O caso de Santo Onofre, e sabê-lo-emos por certo quando o terceiro período se instalar e os prazos do 75/2008 começarem a escoar-se, não será único a nível do país.

Muito pelo contrário.

Aliás, só questões de reserva impedem que se conheçam desde já outros casos de assalto a escolas e agrupamentos onde os órgãos legalmente eleitos estão aser brutalmente pressionados para aceitarem o final do seu mandato ou para despoletarem o processo de escolha do Director.

Ficando a cargo das DRE, este assalto consiste na monitorização apertada do processo, seja com telefonemas, visitas ou mais raramente (quando se torna impossível evitá-las) com respostas escritas a ameaçar com a demissão os refractários às ordens da tutela.

Não interessa se essas ordens estão feridas de manifesta ilegalidade. O que interessa é mandar avançar a todo o custo para, chegando ao final do ano lectivo, se estender uma alcatifa propagandística com não sei quantos novos Directores escolhidos e/ou nomeados. Caso contrário, repescam-se uns colaboradores a jeito e nomeiam-se umas Comissões Provisórias que, nesse caso, já poderão estar em funções para além dos prazos considerados invioláveis.

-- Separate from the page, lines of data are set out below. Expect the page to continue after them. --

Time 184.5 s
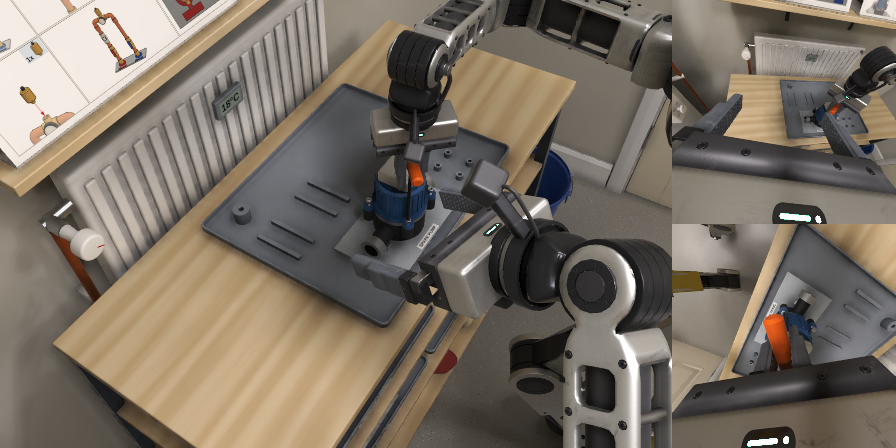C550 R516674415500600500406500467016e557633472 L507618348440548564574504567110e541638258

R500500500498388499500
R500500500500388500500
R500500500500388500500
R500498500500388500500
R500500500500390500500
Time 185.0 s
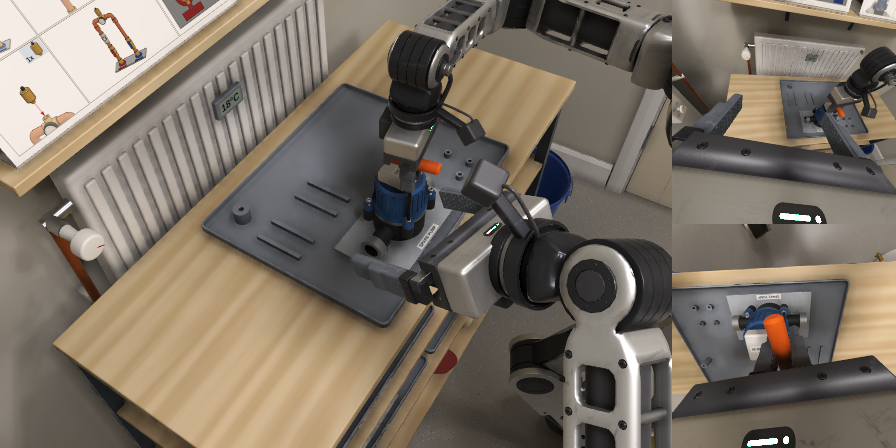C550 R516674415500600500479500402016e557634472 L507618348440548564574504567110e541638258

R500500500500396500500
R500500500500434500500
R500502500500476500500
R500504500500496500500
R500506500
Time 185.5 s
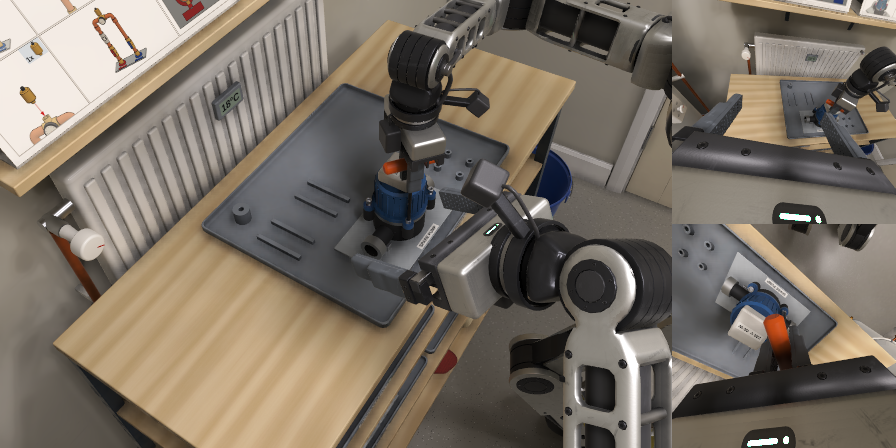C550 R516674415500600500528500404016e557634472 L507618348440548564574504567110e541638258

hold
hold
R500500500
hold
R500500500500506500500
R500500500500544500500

  • Perante isto já houve a demissão de órgãos de gestão que preferiram não colaborar com o processo mas, ao mesmo tempo, optaram por não publicitar o seu acto fora de muros.
  • Em outros casos têm existido pedidos formais para que se fundamente a cessação dos mandatos em decurso, de modo a que os do 75/2008 se sobreponham a tudo o mais. O que motivou respostas claramente ameaçadoras.
  • Ainda outra situação é, como em Santo Onofre, a inexistência de candidatos ao cargo. Nesse caso promovem-se soluções alternativas, seduzindo aquele(a)s que se prestam a ser seduzido(a)s.

Mas talvez mais grave do que isso, em termos práticos, podem vir a ser situações em que, com a justificação de estarem por dentro do processo e assim o tentarem controlar, alguns colegas bem intencionados se vêem ultrapassados pelos acontecimentos e por coligações oportunistas para tomar o poder nas escolas a partir de fora ou de dentro.

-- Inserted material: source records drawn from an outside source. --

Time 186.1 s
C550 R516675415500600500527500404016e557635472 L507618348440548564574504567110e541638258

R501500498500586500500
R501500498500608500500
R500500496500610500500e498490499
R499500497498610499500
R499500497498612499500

O erro foi, em minha opinião e que me desculpem muito(a)s amigo(a)s que escolheram essa via, ter-se viabilizado a constituição de muitos Conselhos Gerais Transitórios. A verdade é que teria sido mais fácil conseguir isso do que a não existência de candidatos a directores.

Ninguém era obrigado a passar da Assembleia de Escola para o Conselho Geral Transitório.

Essa forma de adesão implícita ao novo modelo correspondeu, e lamento desagradar a muito, repito, à entrega dos OI no caso do processo de avaliação. Pode não parecer mas, em qualquer dos casos, corresponde a uma aceitação tácita do modelo proposto. A menos que exista alguma(s) carta(s) na manga. E que até as pode haver. Não sei é se haverá muita gente com a coragem para a(s) jogar em tempo útil.